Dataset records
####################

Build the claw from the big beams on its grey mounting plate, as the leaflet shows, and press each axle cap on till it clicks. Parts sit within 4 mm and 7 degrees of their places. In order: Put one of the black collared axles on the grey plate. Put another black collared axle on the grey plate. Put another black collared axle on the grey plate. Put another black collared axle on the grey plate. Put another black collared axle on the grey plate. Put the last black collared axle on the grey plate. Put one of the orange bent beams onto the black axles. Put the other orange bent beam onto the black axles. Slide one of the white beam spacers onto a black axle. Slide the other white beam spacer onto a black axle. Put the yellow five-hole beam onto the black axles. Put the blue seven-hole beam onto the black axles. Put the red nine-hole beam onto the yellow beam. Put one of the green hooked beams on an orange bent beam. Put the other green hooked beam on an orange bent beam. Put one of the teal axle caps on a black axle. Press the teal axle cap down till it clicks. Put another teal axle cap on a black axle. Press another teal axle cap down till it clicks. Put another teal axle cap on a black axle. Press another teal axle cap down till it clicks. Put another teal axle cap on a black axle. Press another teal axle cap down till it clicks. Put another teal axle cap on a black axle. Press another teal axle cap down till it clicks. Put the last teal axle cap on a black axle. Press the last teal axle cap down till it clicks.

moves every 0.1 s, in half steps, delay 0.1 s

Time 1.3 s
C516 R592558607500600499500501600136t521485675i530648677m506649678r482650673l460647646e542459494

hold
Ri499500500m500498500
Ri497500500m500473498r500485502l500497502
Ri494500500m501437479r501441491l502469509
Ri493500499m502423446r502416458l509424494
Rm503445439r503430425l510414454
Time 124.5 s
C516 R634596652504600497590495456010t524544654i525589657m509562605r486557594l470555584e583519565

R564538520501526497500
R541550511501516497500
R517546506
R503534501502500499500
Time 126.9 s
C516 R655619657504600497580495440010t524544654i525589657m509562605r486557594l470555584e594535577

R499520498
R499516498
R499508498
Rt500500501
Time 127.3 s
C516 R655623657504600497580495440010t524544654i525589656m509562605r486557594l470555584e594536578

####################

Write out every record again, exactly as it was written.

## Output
Build the claw from the big beams on its grey mounting plate, as the leaflet shows, and press each axle cap on till it clicks. Parts sit within 4 mm and 7 degrees of their places. In order: Put one of the black collared axles on the grey plate. Put another black collared axle on the grey plate. Put another black collared axle on the grey plate. Put another black collared axle on the grey plate. Put another black collared axle on the grey plate. Put the last black collared axle on the grey plate. Put one of the orange bent beams onto the black axles. Put the other orange bent beam onto the black axles. Slide one of the white beam spacers onto a black axle. Slide the other white beam spacer onto a black axle. Put the yellow five-hole beam onto the black axles. Put the blue seven-hole beam onto the black axles. Put the red nine-hole beam onto the yellow beam. Put one of the green hooked beams on an orange bent beam. Put the other green hooked beam on an orange bent beam. Put one of the teal axle caps on a black axle. Press the teal axle cap down till it clicks. Put another teal axle cap on a black axle. Press another teal axle cap down till it clicks. Put another teal axle cap on a black axle. Press another teal axle cap down till it clicks. Put another teal axle cap on a black axle. Press another teal axle cap down till it clicks. Put another teal axle cap on a black axle. Press another teal axle cap down till it clicks. Put the last teal axle cap on a black axle. Press the last teal axle cap down till it clicks.

moves every 0.1 s, in half steps, delay 0.1 s

Time 1.3 s
C516 R592558607500600499500501600136t521485675i530648677m506649678r482650673l460647646e542459494

hold
Ri499500500m500498500
Ri497500500m500473498r500485502l500497502
Ri494500500m501437479r501441491l502469509
Ri493500499m502423446r502416458l509424494
Rm503445439r503430425l510414454
Time 124.5 s
C516 R634596652504600497590495456010t524544654i525589657m509562605r486557594l470555584e583519565

R564538520501526497500
R541550511501516497500
R517546506
R503534501502500499500
Time 126.9 s
C516 R655619657504600497580495440010t524544654i525589657m509562605r486557594l470555584e594535577

R499520498
R499516498
R499508498
Rt500500501
Time 127.3 s
C516 R655623657504600497580495440010t524544654i525589656m509562605r486557594l470555584e594536578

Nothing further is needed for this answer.